Reaper Wrestling - Both Feet in the Circle

This blog is designed to inform our wrestling family of the day to day activities of the Reaper Wrestling program. I will be posting practice updates, meet schedules, results and other wrestling related topics for you to view. I am excited for this opportunity to share with you, our success and triumphs. Please check back often and support the Reaper Wrestling Family when ever possible.

Wednesday, April 6, 2011

Off Season Excercise # 1

Through out this off season I will be posting some key exercises that you can do at home that will improve your performance on the mat. All of them will be easy to do at home and will provide benefits to your wrestling if done correctly and consistently. The first is the Jump Rope. It is a cheap piece of equipment that can be purchased for as little as $5.00. It is a great way to work on your coordination and foot speed and makes you lighter on your feet, all three of witch we need to get better at. It also is a great way to get the heart rate up and burn some calories. I would like to see more of you hitting the rope before a match to get warmed up properly. I have posted a little video below to show some examples of good jump roping and an article that I found useful as well. Get jumping.


Skill First, Then Conditioning

When first jumping rope, it is important that you become proficient with the rope before using it as a conditioning tool. If you have never jumped rope before, you can expect some initial frustration. You must first view your rope sessions as skill workouts. You need to develop skill with the rope, and then add it to your conditioning arsenal. If you try to use the rope for conditioning before developing skill with the rope, you are setting yourself up for failure and frustration.

Start with frequent, yet short jump rope sessions. For example, start with 20-second intervals on the rope. Just try to skip for 20 seconds without tripping on the rope. Keep the intervals brief, and stop before fatigue mounts. View these sessions as skill based workouts. You are learning a new skill (rope skipping). The body is much more capable of learning when it is fresh, not fatigued.

Perform these skill emphasis sessions regularly. Frequent practice is recommended. Eventually, you will move past 20 seconds, and begin working with 1, 2, and 3-minute rounds. Many boxers will skip rope for several rounds during each training session. 30 to 60 seconds of rest will separate each round.

For example:

6 x 3 minutes jump rope
Rest 60 seconds between rounds

Rope Skipping Styles

Jumping rope is as challenging as you make it. There are endless jumping patterns and styles. I’ve heard some trainers describe the jump rope as boring. Anyone who describes the rope as boring does not know how to jump rope. There is always a new skill that you can learn to keep the conditioning session enjoyable and challenging.

Running in place with the rope is one of the easiest rope skipping patterns to learn. You will remain stationary, lifting the knees high with each turn of the rope. You will essentially be running in place with high knees, with the addition of a fast spinning rope. This style of rope work is easy to learn, and excellent for conditioning.

Double unders are another popular skipping pattern. To perform a double under, you will make two turns of the rope for every one jump. Keep the feet together, jumping with both feet at the same time. This style of skipping is more difficult to learn. Do not attempt double unders until you become proficient with the running in place variation. Eventually, you can begin performing one or two double unders, at the conclusion of a running in place sequence. For example, spin the rope 10 times while running in place, and then finish with 1 or 2 double unders. Stop and repeat this sequence several times. The next step is to perform a double under without losing control of the rope. Rather than stopping after the double under, you will continue by transitioning back to running in place with the rope (without stopping). In time, you will develop the ability to perform several consecutive double unders.

To add to the coordination requirements of rope skipping, you can begin working with criss-cross patterns. You can perform a criss-cross while performing double unders or with the traditional running in place style of rope work. To perform a criss-cross, you will cross the arms at the elbows on the downward swing of the rope. Jump through the loop of the rope that is formed in front of your body. Uncross the arms on the next downward swing.
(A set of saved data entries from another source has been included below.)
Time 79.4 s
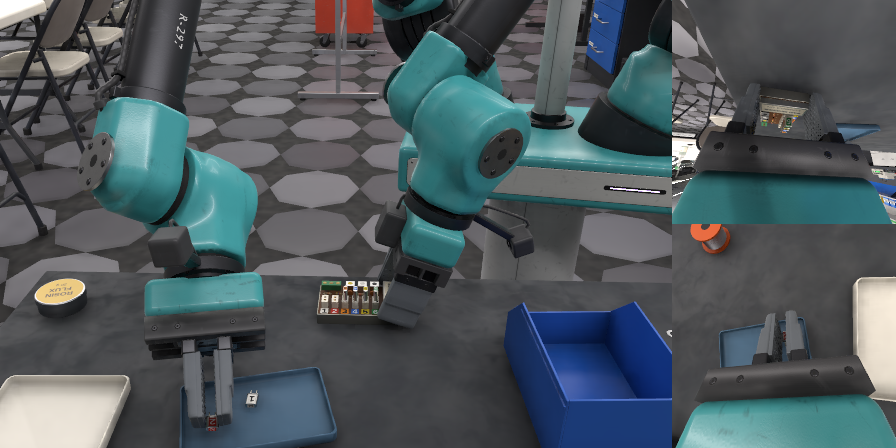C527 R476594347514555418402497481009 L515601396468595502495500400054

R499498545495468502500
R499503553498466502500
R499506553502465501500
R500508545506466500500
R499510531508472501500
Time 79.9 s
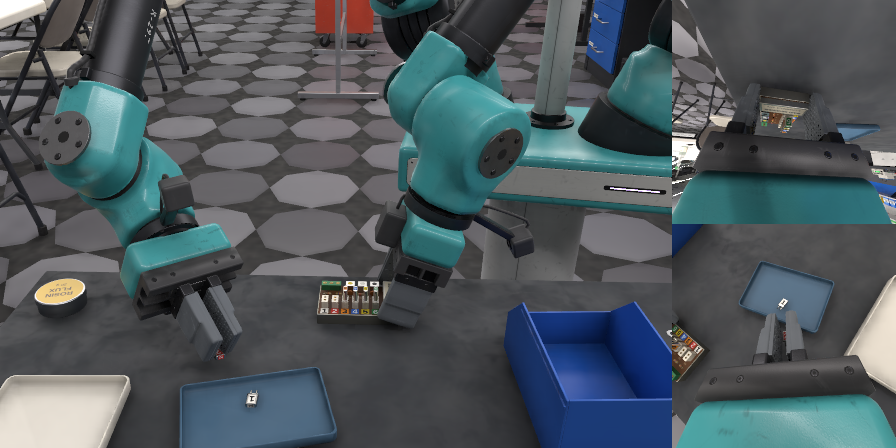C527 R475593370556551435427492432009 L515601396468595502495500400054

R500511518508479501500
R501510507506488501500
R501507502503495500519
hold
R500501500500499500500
Continue to criss-cross the rope in this alternating fashion.

The criss-cross offers one way to interrupt the monotony of continuous rope skipping. You can integrate a criss-cross to spice up the rope session. You will eventually develop the skill to quickly integrate criss-crosses with high-speed rope turning.
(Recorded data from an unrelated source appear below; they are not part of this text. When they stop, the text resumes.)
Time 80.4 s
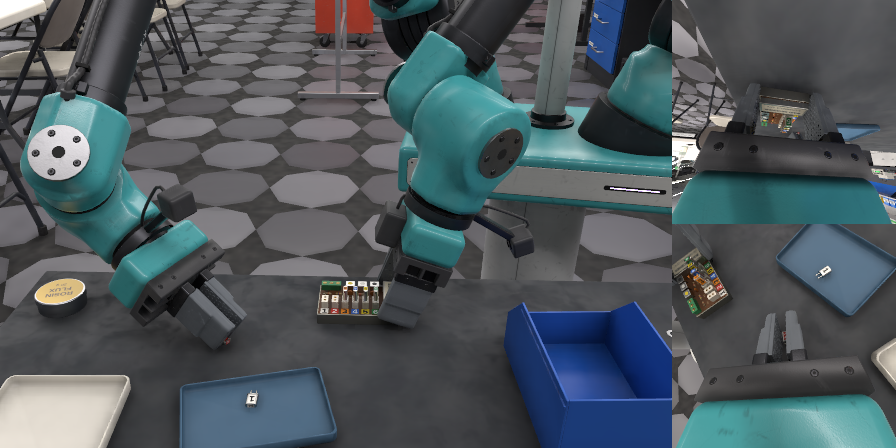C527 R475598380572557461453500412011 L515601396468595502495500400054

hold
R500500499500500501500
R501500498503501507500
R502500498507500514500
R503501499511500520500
These jump rope styles are just three of countless variations. I encourage you to develop new jumping styles (ex. one leg double unders). Continue to challenge yourself with new rope skipping patterns. Do not limit yourself to the same style of rope work (ex. running in place). Mix it up to promote improvements in coordination and agility.

One way to incorporate variety is by traveling frontward, backward, and side-to-side. For example, run in place with the rope while traveling around the perimeter of a square. Move forward, sideways (right), backward, and then sideways (left), ending back at the starting point. By incorporating frontward, backward, and lateral movement, you will improve footwork and agility, while simultaneously improving endurance.